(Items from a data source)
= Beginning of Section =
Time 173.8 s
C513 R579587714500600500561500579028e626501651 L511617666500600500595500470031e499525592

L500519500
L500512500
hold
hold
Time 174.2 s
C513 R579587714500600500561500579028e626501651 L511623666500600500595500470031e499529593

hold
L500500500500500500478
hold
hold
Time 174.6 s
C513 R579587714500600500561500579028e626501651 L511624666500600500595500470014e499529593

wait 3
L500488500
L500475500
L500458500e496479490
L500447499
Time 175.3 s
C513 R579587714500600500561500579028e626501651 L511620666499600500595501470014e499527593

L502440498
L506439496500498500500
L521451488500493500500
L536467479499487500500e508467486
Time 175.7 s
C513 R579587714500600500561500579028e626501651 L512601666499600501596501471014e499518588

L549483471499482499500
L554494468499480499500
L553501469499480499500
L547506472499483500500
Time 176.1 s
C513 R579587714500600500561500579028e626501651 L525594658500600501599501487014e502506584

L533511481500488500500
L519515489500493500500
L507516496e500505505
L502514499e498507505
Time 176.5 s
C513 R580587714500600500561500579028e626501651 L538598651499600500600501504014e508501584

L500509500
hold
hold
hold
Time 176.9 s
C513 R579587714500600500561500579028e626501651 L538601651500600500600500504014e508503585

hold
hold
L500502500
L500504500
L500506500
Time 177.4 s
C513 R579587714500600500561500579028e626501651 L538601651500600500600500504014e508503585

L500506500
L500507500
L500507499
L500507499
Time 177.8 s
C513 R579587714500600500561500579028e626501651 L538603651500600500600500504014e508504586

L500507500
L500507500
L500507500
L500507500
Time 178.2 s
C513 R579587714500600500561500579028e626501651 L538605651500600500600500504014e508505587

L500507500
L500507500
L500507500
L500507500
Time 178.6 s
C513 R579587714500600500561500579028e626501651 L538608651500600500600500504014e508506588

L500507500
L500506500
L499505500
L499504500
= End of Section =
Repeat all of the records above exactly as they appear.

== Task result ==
Time 173.8 s
C513 R579587714500600500561500579028e626501651 L511617666500600500595500470031e499525592

L500519500
L500512500
hold
hold
Time 174.2 s
C513 R579587714500600500561500579028e626501651 L511623666500600500595500470031e499529593

hold
L500500500500500500478
hold
hold
Time 174.6 s
C513 R579587714500600500561500579028e626501651 L511624666500600500595500470014e499529593

wait 3
L500488500
L500475500
L500458500e496479490
L500447499
Time 175.3 s
C513 R579587714500600500561500579028e626501651 L511620666499600500595501470014e499527593

L502440498
L506439496500498500500
L521451488500493500500
L536467479499487500500e508467486
Time 175.7 s
C513 R579587714500600500561500579028e626501651 L512601666499600501596501471014e499518588

L549483471499482499500
L554494468499480499500
L553501469499480499500
L547506472499483500500
Time 176.1 s
C513 R579587714500600500561500579028e626501651 L525594658500600501599501487014e502506584

L533511481500488500500
L519515489500493500500
L507516496e500505505
L502514499e498507505
Time 176.5 s
C513 R580587714500600500561500579028e626501651 L538598651499600500600501504014e508501584

L500509500
hold
hold
hold
Time 176.9 s
C513 R579587714500600500561500579028e626501651 L538601651500600500600500504014e508503585

hold
hold
L500502500
L500504500
L500506500
Time 177.4 s
C513 R579587714500600500561500579028e626501651 L538601651500600500600500504014e508503585

L500506500
L500507500
L500507499
L500507499
Time 177.8 s
C513 R579587714500600500561500579028e626501651 L538603651500600500600500504014e508504586

L500507500
L500507500
L500507500
L500507500
Time 178.2 s
C513 R579587714500600500561500579028e626501651 L538605651500600500600500504014e508505587

L500507500
L500507500
L500507500
L500507500
Time 178.6 s
C513 R579587714500600500561500579028e626501651 L538608651500600500600500504014e508506588

L500507500
L500506500
L499505500
L499504500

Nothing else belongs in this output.